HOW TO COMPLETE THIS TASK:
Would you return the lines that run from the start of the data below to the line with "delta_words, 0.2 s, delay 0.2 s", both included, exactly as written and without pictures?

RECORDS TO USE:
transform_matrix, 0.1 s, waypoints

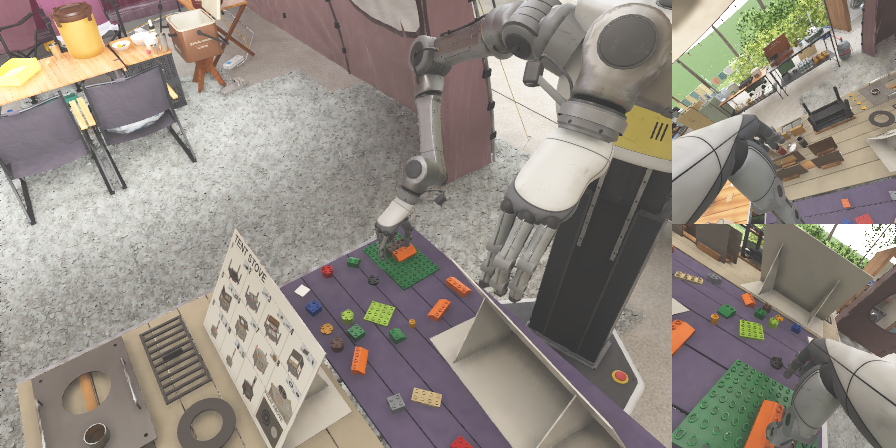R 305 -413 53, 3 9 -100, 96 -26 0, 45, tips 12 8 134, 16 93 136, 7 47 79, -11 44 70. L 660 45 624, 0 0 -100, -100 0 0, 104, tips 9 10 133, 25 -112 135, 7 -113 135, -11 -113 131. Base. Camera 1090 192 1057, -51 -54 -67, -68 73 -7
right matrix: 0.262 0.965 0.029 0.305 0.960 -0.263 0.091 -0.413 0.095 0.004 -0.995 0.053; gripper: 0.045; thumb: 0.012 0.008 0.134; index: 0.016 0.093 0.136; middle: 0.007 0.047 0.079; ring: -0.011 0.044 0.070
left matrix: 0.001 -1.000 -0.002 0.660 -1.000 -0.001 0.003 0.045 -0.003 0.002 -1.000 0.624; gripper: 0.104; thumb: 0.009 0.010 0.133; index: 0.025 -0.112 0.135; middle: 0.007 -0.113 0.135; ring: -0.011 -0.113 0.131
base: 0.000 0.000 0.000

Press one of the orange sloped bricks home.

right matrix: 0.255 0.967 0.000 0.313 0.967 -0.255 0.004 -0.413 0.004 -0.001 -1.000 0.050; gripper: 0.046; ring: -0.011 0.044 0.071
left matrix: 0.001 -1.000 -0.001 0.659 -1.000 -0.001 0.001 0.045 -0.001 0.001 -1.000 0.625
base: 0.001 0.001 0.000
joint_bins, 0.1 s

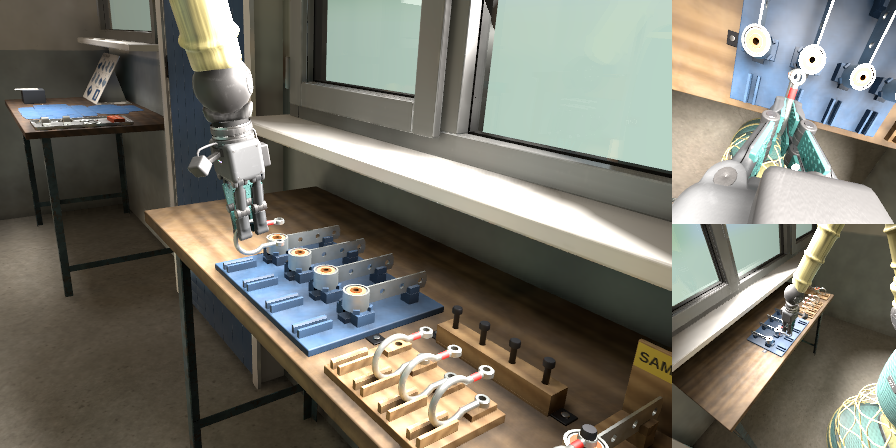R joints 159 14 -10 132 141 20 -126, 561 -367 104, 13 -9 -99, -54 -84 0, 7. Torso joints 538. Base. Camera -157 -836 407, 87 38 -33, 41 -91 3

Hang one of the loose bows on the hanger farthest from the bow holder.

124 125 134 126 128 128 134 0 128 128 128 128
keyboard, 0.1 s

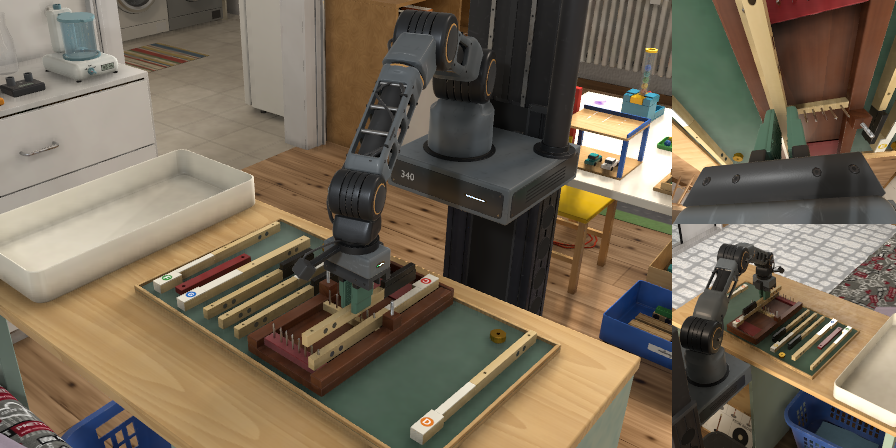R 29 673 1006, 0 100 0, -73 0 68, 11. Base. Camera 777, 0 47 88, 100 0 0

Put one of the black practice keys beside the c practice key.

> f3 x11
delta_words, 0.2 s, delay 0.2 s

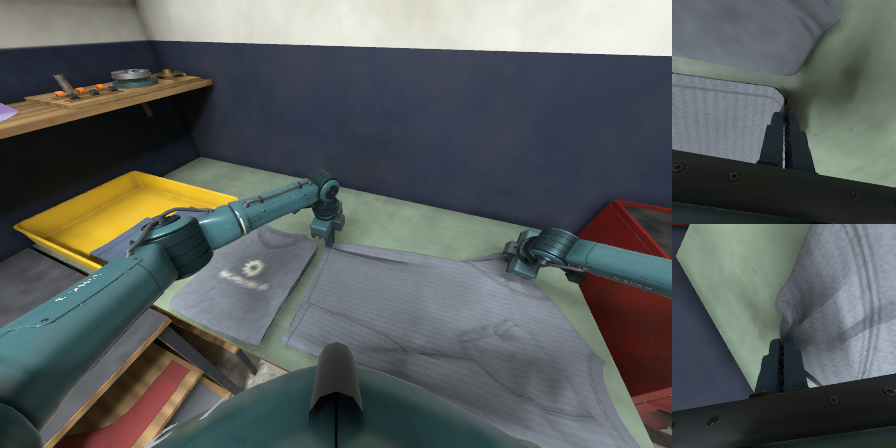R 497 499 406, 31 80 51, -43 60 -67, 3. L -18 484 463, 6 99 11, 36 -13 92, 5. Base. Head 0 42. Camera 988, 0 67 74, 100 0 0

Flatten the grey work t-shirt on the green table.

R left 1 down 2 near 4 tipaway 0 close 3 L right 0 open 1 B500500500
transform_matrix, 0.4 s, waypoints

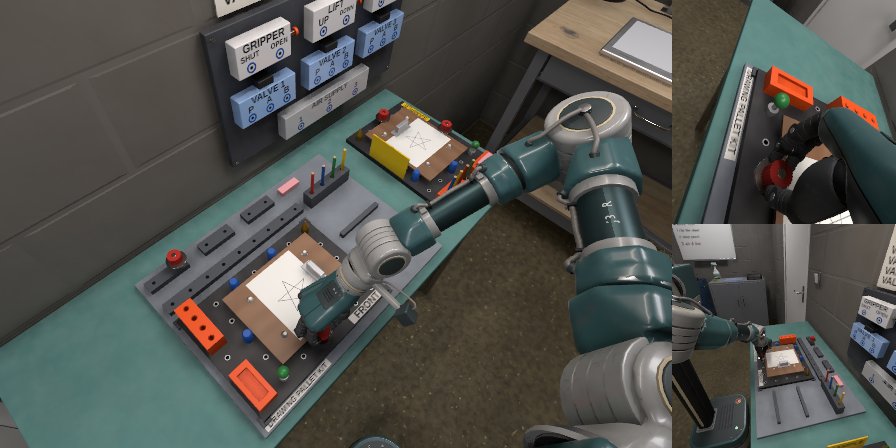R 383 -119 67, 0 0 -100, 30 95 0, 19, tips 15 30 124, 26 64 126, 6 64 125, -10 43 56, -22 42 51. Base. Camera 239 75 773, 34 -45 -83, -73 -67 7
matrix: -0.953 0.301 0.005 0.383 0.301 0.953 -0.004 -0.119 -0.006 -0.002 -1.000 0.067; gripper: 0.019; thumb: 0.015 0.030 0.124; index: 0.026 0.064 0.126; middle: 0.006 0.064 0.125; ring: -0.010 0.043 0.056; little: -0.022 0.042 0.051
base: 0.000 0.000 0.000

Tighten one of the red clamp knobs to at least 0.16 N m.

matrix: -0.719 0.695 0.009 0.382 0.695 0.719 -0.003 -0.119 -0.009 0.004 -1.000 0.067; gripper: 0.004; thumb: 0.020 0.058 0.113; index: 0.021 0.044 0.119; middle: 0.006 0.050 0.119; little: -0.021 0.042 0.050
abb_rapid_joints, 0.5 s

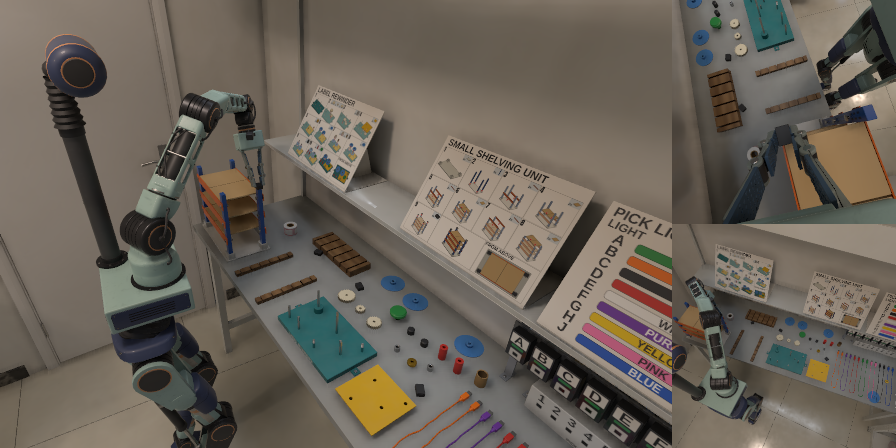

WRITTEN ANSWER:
transform_matrix, 0.1 s, waypoints

R 305 -413 53, 3 9 -100, 96 -26 0, 45, tips 12 8 134, 16 93 136, 7 47 79, -11 44 70. L 660 45 624, 0 0 -100, -100 0 0, 104, tips 9 10 133, 25 -112 135, 7 -113 135, -11 -113 131. Base. Camera 1090 192 1057, -51 -54 -67, -68 73 -7
right matrix: 0.262 0.965 0.029 0.305 0.960 -0.263 0.091 -0.413 0.095 0.004 -0.995 0.053; gripper: 0.045; thumb: 0.012 0.008 0.134; index: 0.016 0.093 0.136; middle: 0.007 0.047 0.079; ring: -0.011 0.044 0.070
left matrix: 0.001 -1.000 -0.002 0.660 -1.000 -0.001 0.003 0.045 -0.003 0.002 -1.000 0.624; gripper: 0.104; thumb: 0.009 0.010 0.133; index: 0.025 -0.112 0.135; middle: 0.007 -0.113 0.135; ring: -0.011 -0.113 0.131
base: 0.000 0.000 0.000

Press one of the orange sloped bricks home.

right matrix: 0.255 0.967 0.000 0.313 0.967 -0.255 0.004 -0.413 0.004 -0.001 -1.000 0.050; gripper: 0.046; ring: -0.011 0.044 0.071
left matrix: 0.001 -1.000 -0.001 0.659 -1.000 -0.001 0.001 0.045 -0.001 0.001 -1.000 0.625
base: 0.001 0.001 0.000
joint_bins, 0.1 s

R joints 159 14 -10 132 141 20 -126, 561 -367 104, 13 -9 -99, -54 -84 0, 7. Torso joints 538. Base. Camera -157 -836 407, 87 38 -33, 41 -91 3

Hang one of the loose bows on the hanger farthest from the bow holder.

124 125 134 126 128 128 134 0 128 128 128 128
keyboard, 0.1 s

R 29 673 1006, 0 100 0, -73 0 68, 11. Base. Camera 777, 0 47 88, 100 0 0

Put one of the black practice keys beside the c practice key.

> f3 x11
delta_words, 0.2 s, delay 0.2 s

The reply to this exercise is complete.